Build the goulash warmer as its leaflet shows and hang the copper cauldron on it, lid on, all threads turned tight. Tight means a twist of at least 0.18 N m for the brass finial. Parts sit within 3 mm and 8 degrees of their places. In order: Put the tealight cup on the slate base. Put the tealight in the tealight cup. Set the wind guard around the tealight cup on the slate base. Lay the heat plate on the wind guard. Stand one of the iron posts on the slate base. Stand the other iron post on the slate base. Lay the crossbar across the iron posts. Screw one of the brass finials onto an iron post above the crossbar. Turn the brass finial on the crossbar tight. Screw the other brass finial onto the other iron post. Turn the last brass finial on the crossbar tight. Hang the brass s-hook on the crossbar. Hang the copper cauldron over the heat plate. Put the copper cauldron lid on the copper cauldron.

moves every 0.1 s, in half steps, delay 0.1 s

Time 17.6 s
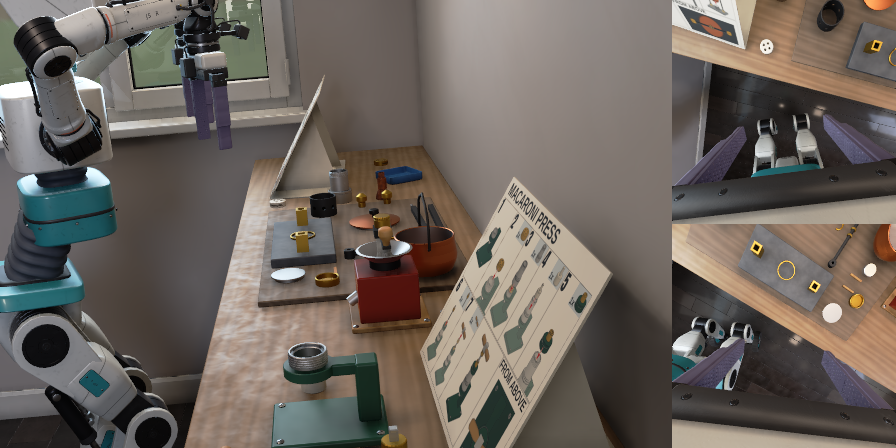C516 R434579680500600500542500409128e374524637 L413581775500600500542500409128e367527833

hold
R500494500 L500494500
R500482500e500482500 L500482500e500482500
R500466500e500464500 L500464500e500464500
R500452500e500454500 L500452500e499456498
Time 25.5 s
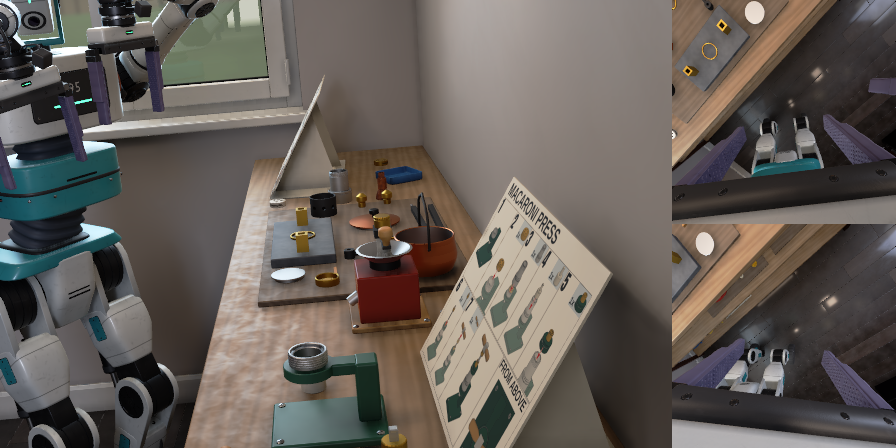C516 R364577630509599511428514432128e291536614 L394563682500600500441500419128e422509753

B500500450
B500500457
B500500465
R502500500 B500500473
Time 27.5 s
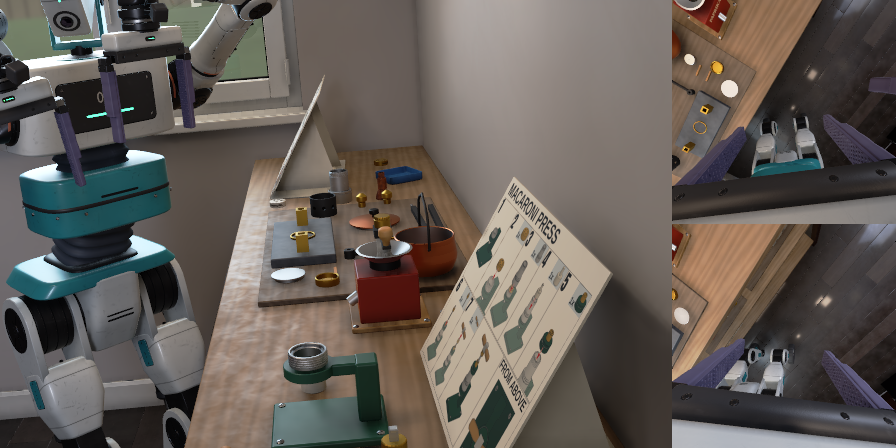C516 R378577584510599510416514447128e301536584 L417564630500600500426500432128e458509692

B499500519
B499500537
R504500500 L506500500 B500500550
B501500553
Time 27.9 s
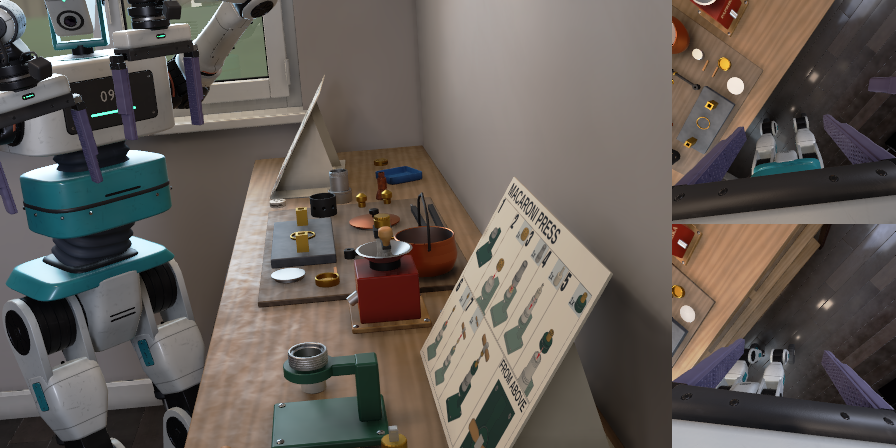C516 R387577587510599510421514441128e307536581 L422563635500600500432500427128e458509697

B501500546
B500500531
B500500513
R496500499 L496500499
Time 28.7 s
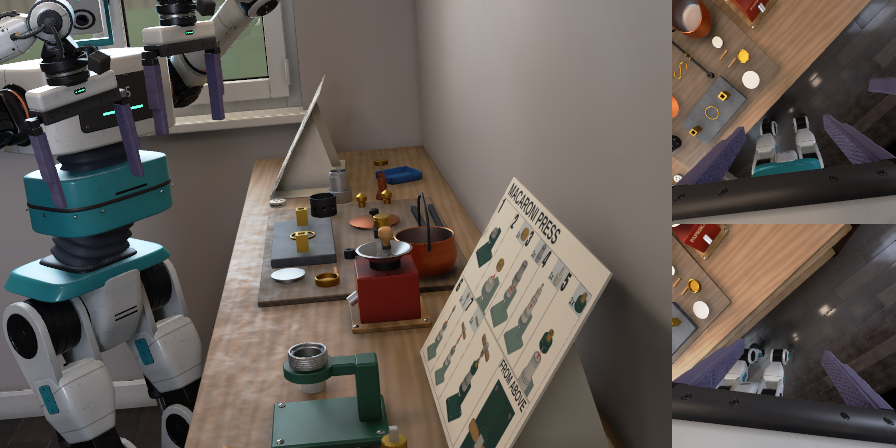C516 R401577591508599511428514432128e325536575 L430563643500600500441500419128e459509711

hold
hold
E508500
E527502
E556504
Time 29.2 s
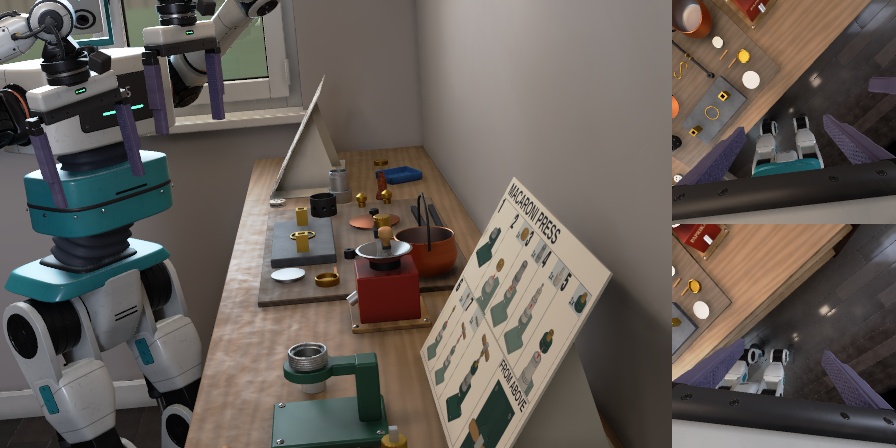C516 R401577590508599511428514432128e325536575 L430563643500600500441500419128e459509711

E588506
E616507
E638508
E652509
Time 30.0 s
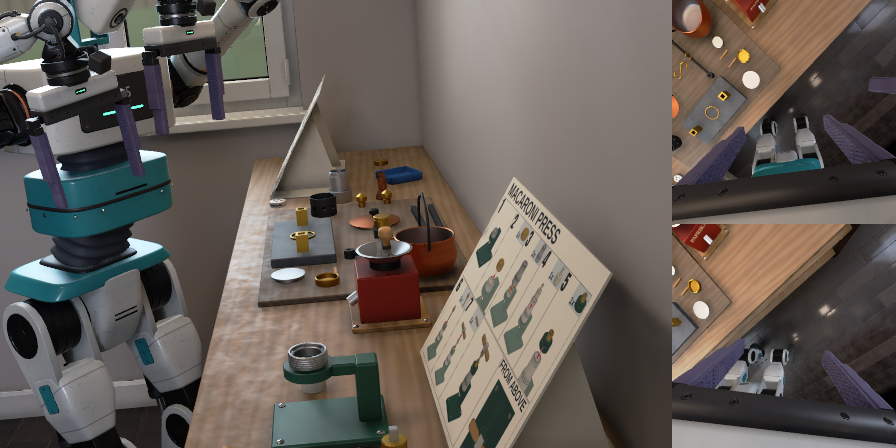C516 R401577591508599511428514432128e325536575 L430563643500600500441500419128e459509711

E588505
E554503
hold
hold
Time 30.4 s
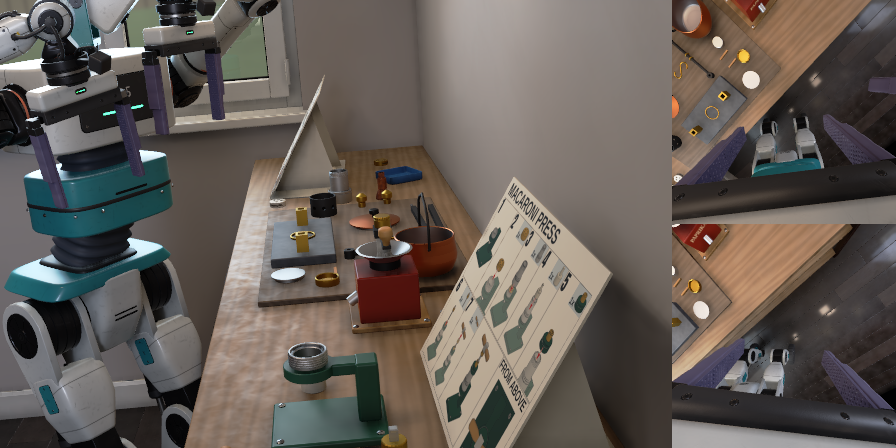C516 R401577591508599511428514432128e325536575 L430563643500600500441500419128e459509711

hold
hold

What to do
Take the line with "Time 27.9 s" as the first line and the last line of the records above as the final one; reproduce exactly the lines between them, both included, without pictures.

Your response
Time 27.9 s
C516 R387577587510599510421514441128e307536581 L422563635500600500432500427128e458509697

B501500546
B500500531
B500500513
R496500499 L496500499
Time 28.7 s
C516 R401577591508599511428514432128e325536575 L430563643500600500441500419128e459509711

hold
hold
E508500
E527502
E556504
Time 29.2 s
C516 R401577590508599511428514432128e325536575 L430563643500600500441500419128e459509711

E588506
E616507
E638508
E652509
Time 30.0 s
C516 R401577591508599511428514432128e325536575 L430563643500600500441500419128e459509711

E588505
E554503
hold
hold
Time 30.4 s
C516 R401577591508599511428514432128e325536575 L430563643500600500441500419128e459509711

hold
hold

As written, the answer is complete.